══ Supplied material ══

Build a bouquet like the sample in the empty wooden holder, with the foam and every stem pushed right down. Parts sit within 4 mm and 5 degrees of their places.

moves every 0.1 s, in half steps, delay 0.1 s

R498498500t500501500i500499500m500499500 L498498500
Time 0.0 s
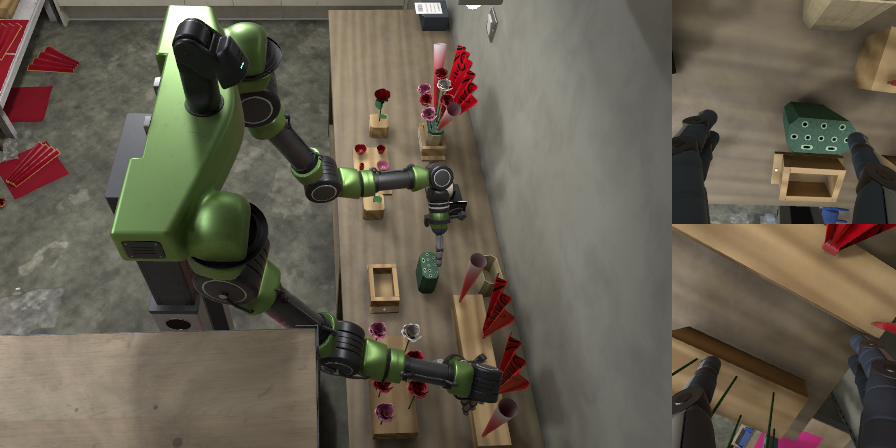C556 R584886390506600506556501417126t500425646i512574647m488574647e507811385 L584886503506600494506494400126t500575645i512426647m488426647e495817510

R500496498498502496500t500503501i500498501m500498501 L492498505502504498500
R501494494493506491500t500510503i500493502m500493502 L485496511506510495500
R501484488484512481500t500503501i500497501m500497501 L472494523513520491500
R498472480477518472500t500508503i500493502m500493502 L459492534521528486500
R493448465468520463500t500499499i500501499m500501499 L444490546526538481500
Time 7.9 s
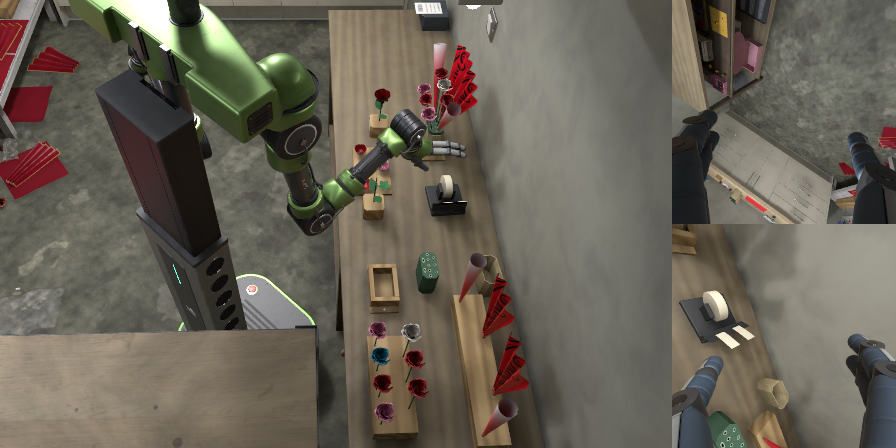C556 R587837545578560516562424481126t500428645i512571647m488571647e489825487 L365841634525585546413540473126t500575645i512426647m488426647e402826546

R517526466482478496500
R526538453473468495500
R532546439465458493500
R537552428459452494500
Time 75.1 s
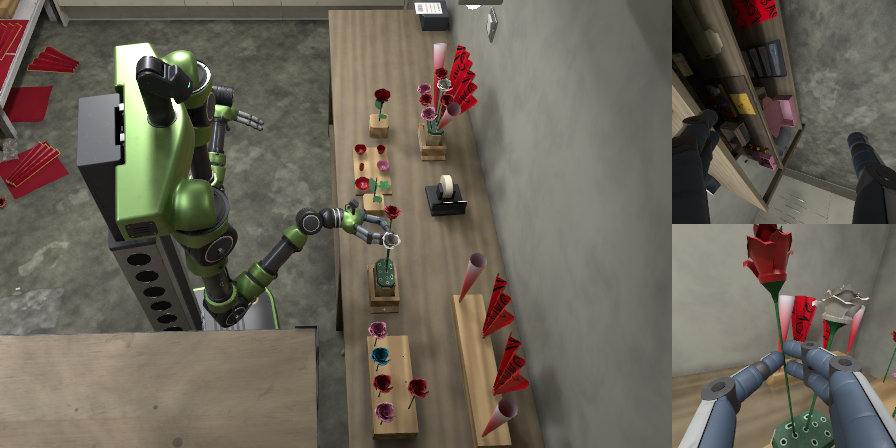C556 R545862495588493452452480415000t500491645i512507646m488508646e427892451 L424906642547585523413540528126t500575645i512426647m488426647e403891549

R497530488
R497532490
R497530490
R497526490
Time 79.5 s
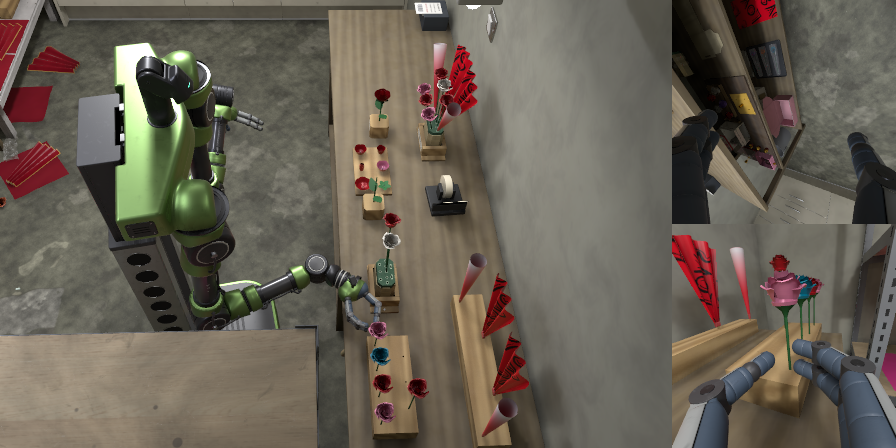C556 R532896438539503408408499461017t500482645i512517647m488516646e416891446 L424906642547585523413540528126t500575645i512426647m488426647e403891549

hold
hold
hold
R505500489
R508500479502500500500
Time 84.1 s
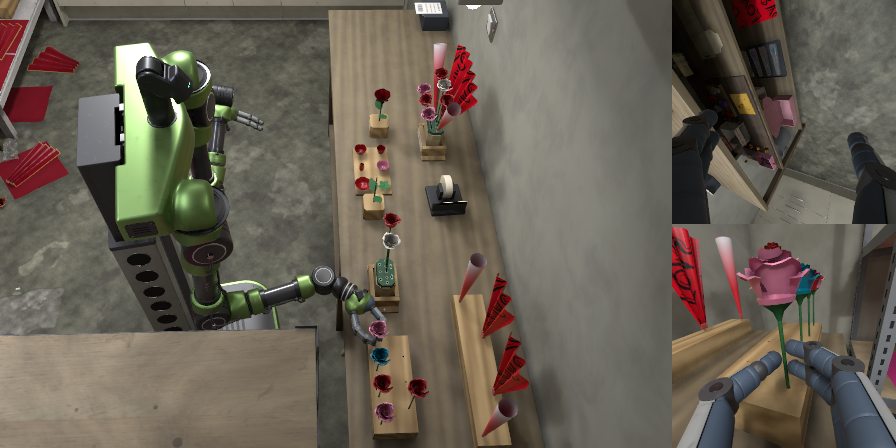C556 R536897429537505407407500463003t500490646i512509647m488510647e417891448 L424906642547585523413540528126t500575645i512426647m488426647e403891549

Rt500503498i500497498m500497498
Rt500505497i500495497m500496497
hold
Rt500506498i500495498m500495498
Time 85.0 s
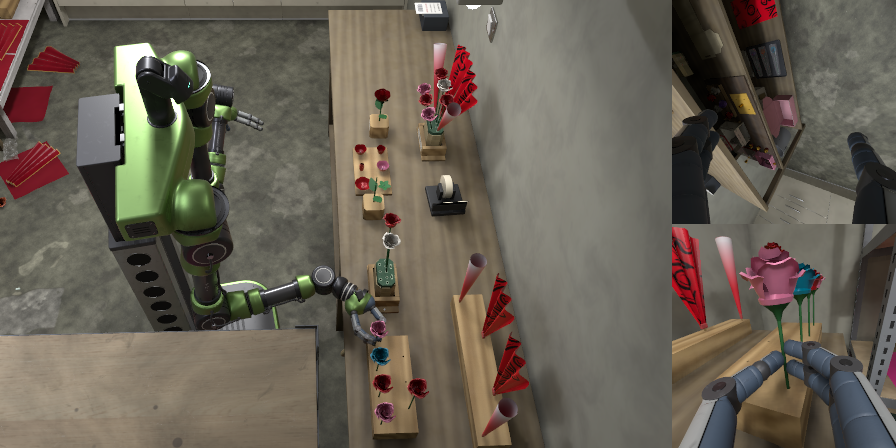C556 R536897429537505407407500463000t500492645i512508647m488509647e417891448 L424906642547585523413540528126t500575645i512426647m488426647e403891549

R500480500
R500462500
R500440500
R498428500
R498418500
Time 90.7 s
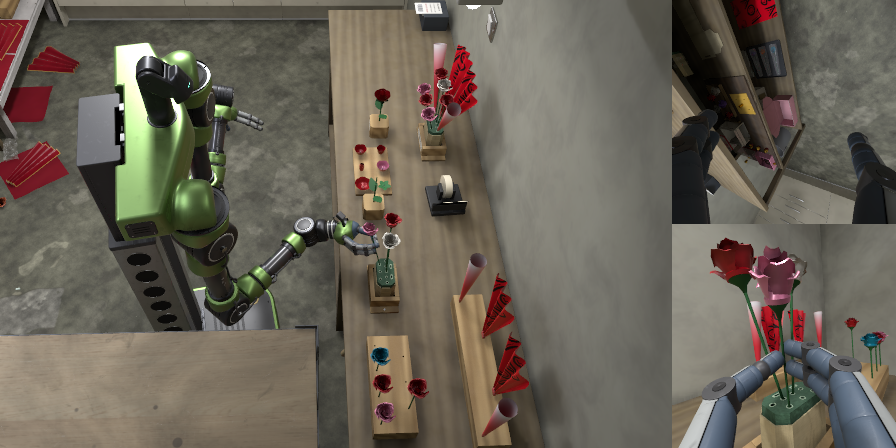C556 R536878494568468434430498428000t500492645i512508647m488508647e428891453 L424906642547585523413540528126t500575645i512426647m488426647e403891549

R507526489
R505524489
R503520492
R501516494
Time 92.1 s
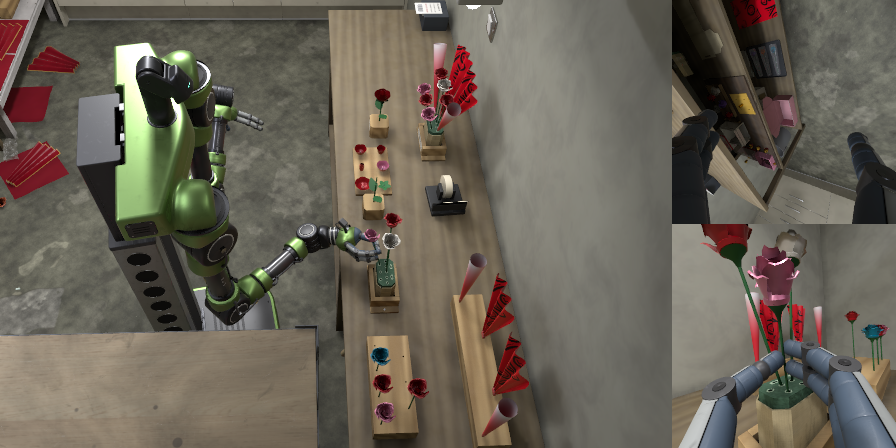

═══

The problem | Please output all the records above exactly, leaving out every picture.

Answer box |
Build a bouquet like the sample in the empty wooden holder, with the foam and every stem pushed right down. Parts sit within 4 mm and 5 degrees of their places.

moves every 0.1 s, in half steps, delay 0.1 s

R498498500t500501500i500499500m500499500 L498498500
Time 0.0 s
C556 R584886390506600506556501417126t500425646i512574647m488574647e507811385 L584886503506600494506494400126t500575645i512426647m488426647e495817510

R500496498498502496500t500503501i500498501m500498501 L492498505502504498500
R501494494493506491500t500510503i500493502m500493502 L485496511506510495500
R501484488484512481500t500503501i500497501m500497501 L472494523513520491500
R498472480477518472500t500508503i500493502m500493502 L459492534521528486500
R493448465468520463500t500499499i500501499m500501499 L444490546526538481500
Time 7.9 s
C556 R587837545578560516562424481126t500428645i512571647m488571647e489825487 L365841634525585546413540473126t500575645i512426647m488426647e402826546

R517526466482478496500
R526538453473468495500
R532546439465458493500
R537552428459452494500
Time 75.1 s
C556 R545862495588493452452480415000t500491645i512507646m488508646e427892451 L424906642547585523413540528126t500575645i512426647m488426647e403891549

R497530488
R497532490
R497530490
R497526490
Time 79.5 s
C556 R532896438539503408408499461017t500482645i512517647m488516646e416891446 L424906642547585523413540528126t500575645i512426647m488426647e403891549

hold
hold
hold
R505500489
R508500479502500500500
Time 84.1 s
C556 R536897429537505407407500463003t500490646i512509647m488510647e417891448 L424906642547585523413540528126t500575645i512426647m488426647e403891549

Rt500503498i500497498m500497498
Rt500505497i500495497m500496497
hold
Rt500506498i500495498m500495498
Time 85.0 s
C556 R536897429537505407407500463000t500492645i512508647m488509647e417891448 L424906642547585523413540528126t500575645i512426647m488426647e403891549

R500480500
R500462500
R500440500
R498428500
R498418500
Time 90.7 s
C556 R536878494568468434430498428000t500492645i512508647m488508647e428891453 L424906642547585523413540528126t500575645i512426647m488426647e403891549

R507526489
R505524489
R503520492
R501516494
Time 92.1 s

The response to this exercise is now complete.